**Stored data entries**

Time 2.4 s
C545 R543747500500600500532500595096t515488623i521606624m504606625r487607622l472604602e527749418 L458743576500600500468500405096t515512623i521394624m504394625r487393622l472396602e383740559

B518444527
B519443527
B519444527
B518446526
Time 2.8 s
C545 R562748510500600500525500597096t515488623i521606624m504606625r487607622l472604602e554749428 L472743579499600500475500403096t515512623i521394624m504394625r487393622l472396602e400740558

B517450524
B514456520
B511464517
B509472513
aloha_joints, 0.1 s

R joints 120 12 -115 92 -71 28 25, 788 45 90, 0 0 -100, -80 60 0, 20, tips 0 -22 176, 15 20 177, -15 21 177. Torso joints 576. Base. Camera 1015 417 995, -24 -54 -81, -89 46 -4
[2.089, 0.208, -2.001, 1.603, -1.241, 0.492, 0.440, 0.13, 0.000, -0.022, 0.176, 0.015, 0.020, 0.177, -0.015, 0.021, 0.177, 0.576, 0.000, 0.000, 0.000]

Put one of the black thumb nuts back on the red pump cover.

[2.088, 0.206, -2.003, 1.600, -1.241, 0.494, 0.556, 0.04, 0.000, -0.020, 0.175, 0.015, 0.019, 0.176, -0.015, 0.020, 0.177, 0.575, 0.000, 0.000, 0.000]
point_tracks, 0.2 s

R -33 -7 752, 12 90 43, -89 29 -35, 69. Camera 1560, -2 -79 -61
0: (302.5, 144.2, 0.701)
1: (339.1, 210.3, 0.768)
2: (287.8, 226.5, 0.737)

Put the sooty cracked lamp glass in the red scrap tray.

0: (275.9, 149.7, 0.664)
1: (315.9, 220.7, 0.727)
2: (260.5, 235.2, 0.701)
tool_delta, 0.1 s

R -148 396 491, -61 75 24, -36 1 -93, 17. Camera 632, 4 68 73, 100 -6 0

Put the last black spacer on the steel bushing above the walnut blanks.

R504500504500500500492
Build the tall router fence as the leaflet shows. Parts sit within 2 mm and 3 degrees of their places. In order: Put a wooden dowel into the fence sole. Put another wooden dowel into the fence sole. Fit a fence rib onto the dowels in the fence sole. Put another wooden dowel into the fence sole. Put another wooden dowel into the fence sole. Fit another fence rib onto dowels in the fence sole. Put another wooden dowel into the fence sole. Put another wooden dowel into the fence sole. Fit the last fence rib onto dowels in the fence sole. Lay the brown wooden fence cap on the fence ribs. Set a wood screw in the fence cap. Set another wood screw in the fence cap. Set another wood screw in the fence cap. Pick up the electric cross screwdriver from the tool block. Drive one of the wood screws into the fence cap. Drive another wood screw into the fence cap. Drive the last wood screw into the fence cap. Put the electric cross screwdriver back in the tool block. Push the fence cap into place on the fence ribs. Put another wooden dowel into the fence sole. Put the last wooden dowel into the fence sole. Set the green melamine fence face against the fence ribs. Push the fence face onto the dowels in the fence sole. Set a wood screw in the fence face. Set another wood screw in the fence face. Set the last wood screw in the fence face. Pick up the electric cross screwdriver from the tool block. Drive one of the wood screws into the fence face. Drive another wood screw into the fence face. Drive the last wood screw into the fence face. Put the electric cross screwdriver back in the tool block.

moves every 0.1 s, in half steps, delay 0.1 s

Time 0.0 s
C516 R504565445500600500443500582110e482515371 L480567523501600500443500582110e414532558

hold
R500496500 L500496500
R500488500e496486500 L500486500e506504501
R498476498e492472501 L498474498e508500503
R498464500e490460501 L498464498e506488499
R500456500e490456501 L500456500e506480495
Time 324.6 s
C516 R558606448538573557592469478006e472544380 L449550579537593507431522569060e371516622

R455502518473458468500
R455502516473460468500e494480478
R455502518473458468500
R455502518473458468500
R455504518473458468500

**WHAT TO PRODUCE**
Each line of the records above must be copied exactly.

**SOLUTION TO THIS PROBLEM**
Time 2.4 s
C545 R543747500500600500532500595096t515488623i521606624m504606625r487607622l472604602e527749418 L458743576500600500468500405096t515512623i521394624m504394625r487393622l472396602e383740559

B518444527
B519443527
B519444527
B518446526
Time 2.8 s
C545 R562748510500600500525500597096t515488623i521606624m504606625r487607622l472604602e554749428 L472743579499600500475500403096t515512623i521394624m504394625r487393622l472396602e400740558

B517450524
B514456520
B511464517
B509472513
aloha_joints, 0.1 s

R joints 120 12 -115 92 -71 28 25, 788 45 90, 0 0 -100, -80 60 0, 20, tips 0 -22 176, 15 20 177, -15 21 177. Torso joints 576. Base. Camera 1015 417 995, -24 -54 -81, -89 46 -4
[2.089, 0.208, -2.001, 1.603, -1.241, 0.492, 0.440, 0.13, 0.000, -0.022, 0.176, 0.015, 0.020, 0.177, -0.015, 0.021, 0.177, 0.576, 0.000, 0.000, 0.000]

Put one of the black thumb nuts back on the red pump cover.

[2.088, 0.206, -2.003, 1.600, -1.241, 0.494, 0.556, 0.04, 0.000, -0.020, 0.175, 0.015, 0.019, 0.176, -0.015, 0.020, 0.177, 0.575, 0.000, 0.000, 0.000]
point_tracks, 0.2 s

R -33 -7 752, 12 90 43, -89 29 -35, 69. Camera 1560, -2 -79 -61
0: (302.5, 144.2, 0.701)
1: (339.1, 210.3, 0.768)
2: (287.8, 226.5, 0.737)

Put the sooty cracked lamp glass in the red scrap tray.

0: (275.9, 149.7, 0.664)
1: (315.9, 220.7, 0.727)
2: (260.5, 235.2, 0.701)
tool_delta, 0.1 s

R -148 396 491, -61 75 24, -36 1 -93, 17. Camera 632, 4 68 73, 100 -6 0

Put the last black spacer on the steel bushing above the walnut blanks.

R504500504500500500492
Build the tall router fence as the leaflet shows. Parts sit within 2 mm and 3 degrees of their places. In order: Put a wooden dowel into the fence sole. Put another wooden dowel into the fence sole. Fit a fence rib onto the dowels in the fence sole. Put another wooden dowel into the fence sole. Put another wooden dowel into the fence sole. Fit another fence rib onto dowels in the fence sole. Put another wooden dowel into the fence sole. Put another wooden dowel into the fence sole. Fit the last fence rib onto dowels in the fence sole. Lay the brown wooden fence cap on the fence ribs. Set a wood screw in the fence cap. Set another wood screw in the fence cap. Set another wood screw in the fence cap. Pick up the electric cross screwdriver from the tool block. Drive one of the wood screws into the fence cap. Drive another wood screw into the fence cap. Drive the last wood screw into the fence cap. Put the electric cross screwdriver back in the tool block. Push the fence cap into place on the fence ribs. Put another wooden dowel into the fence sole. Put the last wooden dowel into the fence sole. Set the green melamine fence face against the fence ribs. Push the fence face onto the dowels in the fence sole. Set a wood screw in the fence face. Set another wood screw in the fence face. Set the last wood screw in the fence face. Pick up the electric cross screwdriver from the tool block. Drive one of the wood screws into the fence face. Drive another wood screw into the fence face. Drive the last wood screw into the fence face. Put the electric cross screwdriver back in the tool block.

moves every 0.1 s, in half steps, delay 0.1 s

Time 0.0 s
C516 R504565445500600500443500582110e482515371 L480567523501600500443500582110e414532558

hold
R500496500 L500496500
R500488500e496486500 L500486500e506504501
R498476498e492472501 L498474498e508500503
R498464500e490460501 L498464498e506488499
R500456500e490456501 L500456500e506480495
Time 324.6 s
C516 R558606448538573557592469478006e472544380 L449550579537593507431522569060e371516622

R455502518473458468500
R455502516473460468500e494480478
R455502518473458468500
R455502518473458468500
R455504518473458468500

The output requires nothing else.